My understanding is that it’s jitted each time because the compiled code is discarded when a Julia process ends. That’s why command line workflows are avoided, and why BenchmarkTools.jl is used to measure runtime performance in a persistent process. Compiled code can be cached, but it involves finer control via precompilation in packages or PackageCompiler.jl executables.

5 Likes

Welcome to the discourse!

If you are new to Julia, the chances are high you don’t have good model of what is and isn’t performant in Julia. A good start are the performance tips in the manual.

Looking briefly at your code, I don’t see any obvious mistakes though. So I think it might just be the way you time things. As @Benny mentioned, Julia will compile your code everytime the session is restarted. The compiler of course will allocate quite a bit, so perhaps these are the allocations you mentioned. I suggest profiling your code to see where it spends most of its time and where the allocations occur. This is best done from an interactive session and not via a cmd/script approach. If you use VSCode you can simply type into the REPL

julia> @profview optimize(which, ncases, save_trend, nreps)

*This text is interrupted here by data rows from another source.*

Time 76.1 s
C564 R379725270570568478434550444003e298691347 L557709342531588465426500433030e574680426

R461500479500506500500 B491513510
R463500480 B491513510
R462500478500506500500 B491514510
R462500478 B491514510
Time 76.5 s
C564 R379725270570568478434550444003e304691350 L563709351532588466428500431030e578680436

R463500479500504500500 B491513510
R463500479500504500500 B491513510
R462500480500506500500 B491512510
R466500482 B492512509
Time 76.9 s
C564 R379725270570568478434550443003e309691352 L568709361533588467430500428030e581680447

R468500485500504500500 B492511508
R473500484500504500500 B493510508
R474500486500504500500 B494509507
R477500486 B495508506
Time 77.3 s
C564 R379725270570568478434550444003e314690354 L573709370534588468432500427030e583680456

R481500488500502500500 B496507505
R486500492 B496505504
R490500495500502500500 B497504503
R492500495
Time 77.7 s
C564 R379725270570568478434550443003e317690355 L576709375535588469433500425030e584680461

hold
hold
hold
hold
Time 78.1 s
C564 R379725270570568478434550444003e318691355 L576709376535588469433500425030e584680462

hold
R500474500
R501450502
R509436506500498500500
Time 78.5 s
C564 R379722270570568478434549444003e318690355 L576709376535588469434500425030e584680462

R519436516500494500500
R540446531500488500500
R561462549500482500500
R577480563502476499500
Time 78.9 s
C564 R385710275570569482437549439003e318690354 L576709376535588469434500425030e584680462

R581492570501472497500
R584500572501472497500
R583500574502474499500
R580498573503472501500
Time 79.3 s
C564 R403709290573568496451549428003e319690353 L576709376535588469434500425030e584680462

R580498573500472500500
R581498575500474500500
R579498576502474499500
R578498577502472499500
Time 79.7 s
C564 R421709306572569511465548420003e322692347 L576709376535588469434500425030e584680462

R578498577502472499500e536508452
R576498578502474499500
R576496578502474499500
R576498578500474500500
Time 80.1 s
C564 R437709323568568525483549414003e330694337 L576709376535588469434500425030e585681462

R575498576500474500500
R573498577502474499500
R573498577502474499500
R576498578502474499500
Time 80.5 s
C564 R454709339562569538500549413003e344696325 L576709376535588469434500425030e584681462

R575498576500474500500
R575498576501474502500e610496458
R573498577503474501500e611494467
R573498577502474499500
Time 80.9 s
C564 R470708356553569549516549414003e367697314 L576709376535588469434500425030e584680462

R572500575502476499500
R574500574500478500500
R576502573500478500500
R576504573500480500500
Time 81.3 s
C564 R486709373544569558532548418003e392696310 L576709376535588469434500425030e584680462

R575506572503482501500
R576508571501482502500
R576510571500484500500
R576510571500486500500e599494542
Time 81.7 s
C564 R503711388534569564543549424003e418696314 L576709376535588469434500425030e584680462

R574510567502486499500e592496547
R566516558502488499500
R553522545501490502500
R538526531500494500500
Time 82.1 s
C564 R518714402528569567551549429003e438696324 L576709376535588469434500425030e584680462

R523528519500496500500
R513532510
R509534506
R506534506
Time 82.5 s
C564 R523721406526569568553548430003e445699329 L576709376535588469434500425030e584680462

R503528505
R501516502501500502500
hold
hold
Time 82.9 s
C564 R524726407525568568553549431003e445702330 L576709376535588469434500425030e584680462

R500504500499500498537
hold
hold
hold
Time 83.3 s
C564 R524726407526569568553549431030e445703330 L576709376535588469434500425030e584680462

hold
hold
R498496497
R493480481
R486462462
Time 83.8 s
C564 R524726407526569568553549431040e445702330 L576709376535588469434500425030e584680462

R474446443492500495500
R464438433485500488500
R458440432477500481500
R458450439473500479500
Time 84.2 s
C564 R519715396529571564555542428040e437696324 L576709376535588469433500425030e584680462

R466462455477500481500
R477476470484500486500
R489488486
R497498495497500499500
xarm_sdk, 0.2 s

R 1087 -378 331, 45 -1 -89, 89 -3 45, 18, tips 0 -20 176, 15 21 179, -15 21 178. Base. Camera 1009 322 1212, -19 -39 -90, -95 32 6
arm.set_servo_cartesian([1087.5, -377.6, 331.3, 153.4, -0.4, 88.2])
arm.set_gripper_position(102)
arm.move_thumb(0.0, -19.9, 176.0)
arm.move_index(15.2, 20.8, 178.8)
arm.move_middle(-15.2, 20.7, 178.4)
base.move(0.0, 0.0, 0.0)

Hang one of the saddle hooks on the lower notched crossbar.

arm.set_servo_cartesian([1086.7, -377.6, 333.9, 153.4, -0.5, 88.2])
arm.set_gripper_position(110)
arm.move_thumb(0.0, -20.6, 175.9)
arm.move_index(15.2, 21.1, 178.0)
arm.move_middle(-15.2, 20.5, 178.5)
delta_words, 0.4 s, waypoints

to get a flamegraph that tells your where your code spent time.

3 Likes

I started a Julia session, included your source code and ran @benchmark optimize(00, 1000, 0.01, 1000) just to see the performance of the function call (as others pointed out, timing the whole Julia process always has some compilation overhead).

I get

julia> include("trnbias.jl")

julia> @benchmark optimize(0, 1000, 0.01, 1000)
...
...
...
Mean IS=0.04735720711353852  OOS=0.009247068550281812  Bias=0.03811013856325671
BenchmarkTools.Trial: 1 sample with 1 evaluation.
 Single result which took 81.855 s (0.69% GC) to evaluate,
 with a memory estimate of 33.89 GiB, over 41301809 allocations.

This was without any optimisation flags. I get the same running time with --optimize=3 -O3. The C++ version with -O3 takes 55 seconds on my machine (M1 Mac).
This method is a fair comparison and yields 82s Julia vs 55s C++.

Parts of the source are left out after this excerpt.